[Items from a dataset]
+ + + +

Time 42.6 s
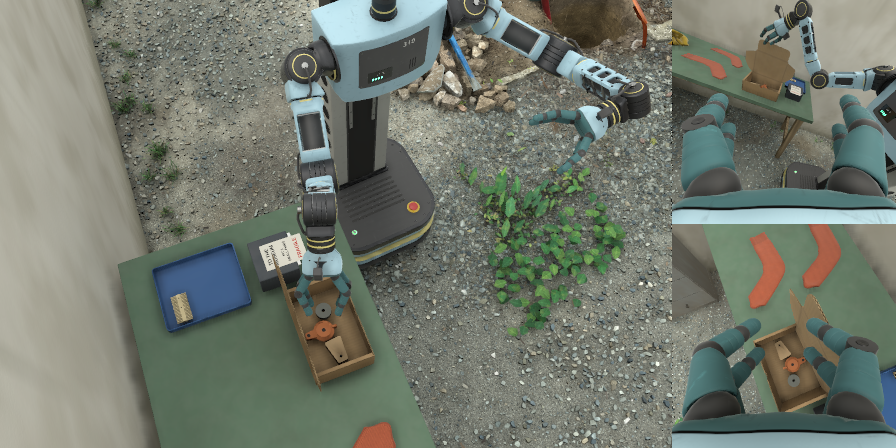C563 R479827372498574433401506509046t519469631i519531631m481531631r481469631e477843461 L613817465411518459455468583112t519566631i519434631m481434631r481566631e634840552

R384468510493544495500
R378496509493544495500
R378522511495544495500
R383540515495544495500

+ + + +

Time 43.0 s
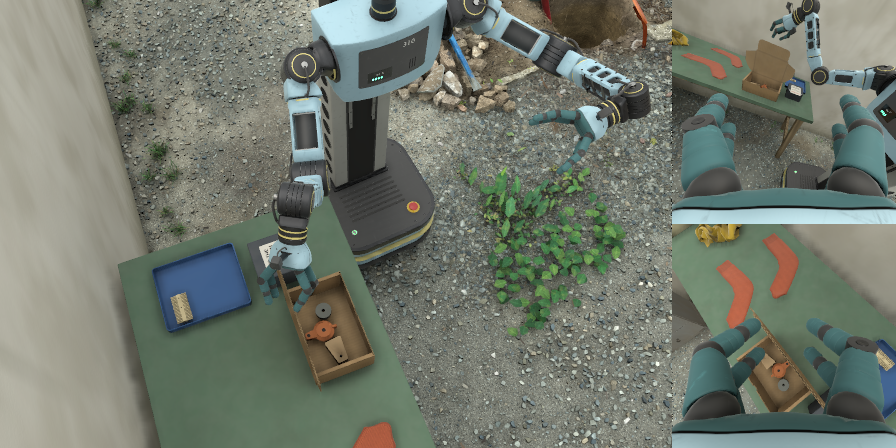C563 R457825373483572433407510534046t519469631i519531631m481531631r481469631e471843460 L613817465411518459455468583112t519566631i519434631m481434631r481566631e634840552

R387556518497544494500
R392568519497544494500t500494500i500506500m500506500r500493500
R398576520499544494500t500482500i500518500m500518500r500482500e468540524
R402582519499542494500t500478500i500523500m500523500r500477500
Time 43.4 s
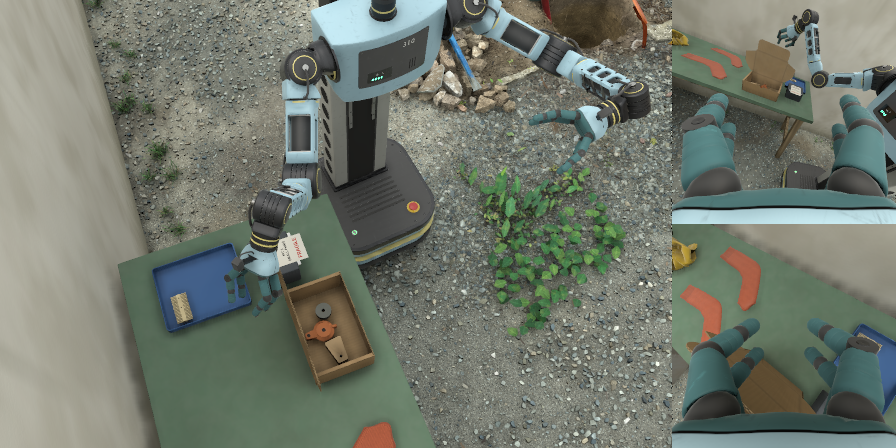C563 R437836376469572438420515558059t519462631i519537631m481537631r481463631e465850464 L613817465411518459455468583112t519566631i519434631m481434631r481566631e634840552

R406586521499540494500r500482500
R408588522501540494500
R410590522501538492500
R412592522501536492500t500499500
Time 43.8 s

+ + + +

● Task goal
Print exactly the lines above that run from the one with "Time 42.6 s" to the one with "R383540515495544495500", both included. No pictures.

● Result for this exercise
Time 42.6 s
C563 R479827372498574433401506509046t519469631i519531631m481531631r481469631e477843461 L613817465411518459455468583112t519566631i519434631m481434631r481566631e634840552

R384468510493544495500
R378496509493544495500
R378522511495544495500
R383540515495544495500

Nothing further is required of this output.